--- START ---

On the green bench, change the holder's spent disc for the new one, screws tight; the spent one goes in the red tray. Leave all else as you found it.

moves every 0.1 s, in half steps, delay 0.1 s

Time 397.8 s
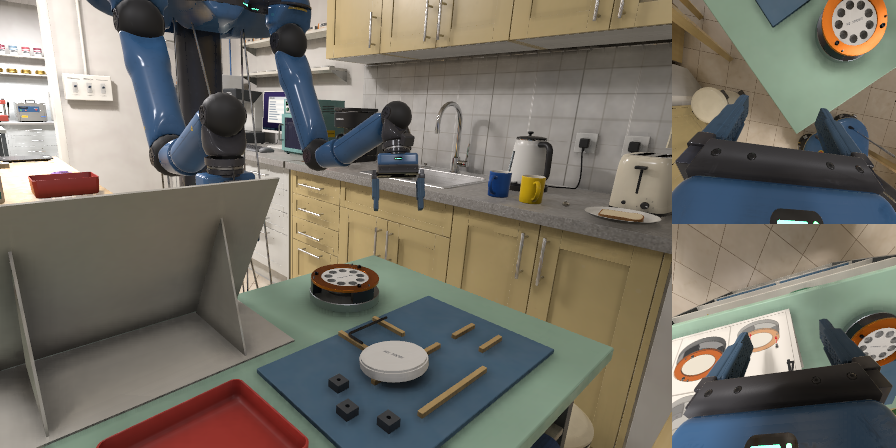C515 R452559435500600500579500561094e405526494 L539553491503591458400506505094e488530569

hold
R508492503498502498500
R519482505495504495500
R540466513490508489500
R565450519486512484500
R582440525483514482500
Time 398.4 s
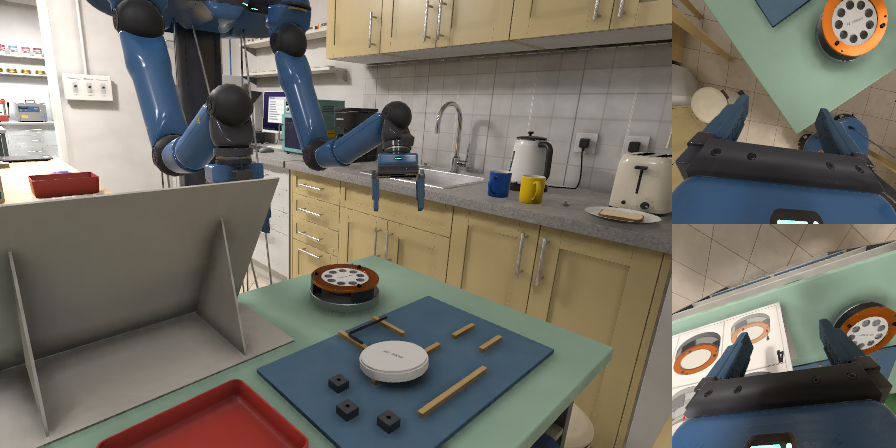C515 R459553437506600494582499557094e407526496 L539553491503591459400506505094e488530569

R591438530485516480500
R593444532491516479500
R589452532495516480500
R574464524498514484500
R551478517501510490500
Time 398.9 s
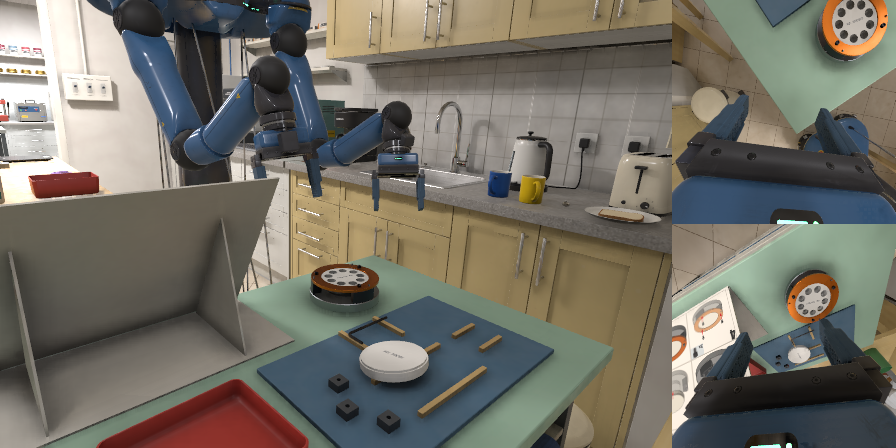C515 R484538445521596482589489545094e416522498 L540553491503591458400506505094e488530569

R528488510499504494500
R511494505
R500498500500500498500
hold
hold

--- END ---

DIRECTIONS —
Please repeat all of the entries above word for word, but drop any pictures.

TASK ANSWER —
On the green bench, change the holder's spent disc for the new one, screws tight; the spent one goes in the red tray. Leave all else as you found it.

moves every 0.1 s, in half steps, delay 0.1 s

Time 397.8 s
C515 R452559435500600500579500561094e405526494 L539553491503591458400506505094e488530569

hold
R508492503498502498500
R519482505495504495500
R540466513490508489500
R565450519486512484500
R582440525483514482500
Time 398.4 s
C515 R459553437506600494582499557094e407526496 L539553491503591459400506505094e488530569

R591438530485516480500
R593444532491516479500
R589452532495516480500
R574464524498514484500
R551478517501510490500
Time 398.9 s
C515 R484538445521596482589489545094e416522498 L540553491503591458400506505094e488530569

R528488510499504494500
R511494505
R500498500500500498500
hold
hold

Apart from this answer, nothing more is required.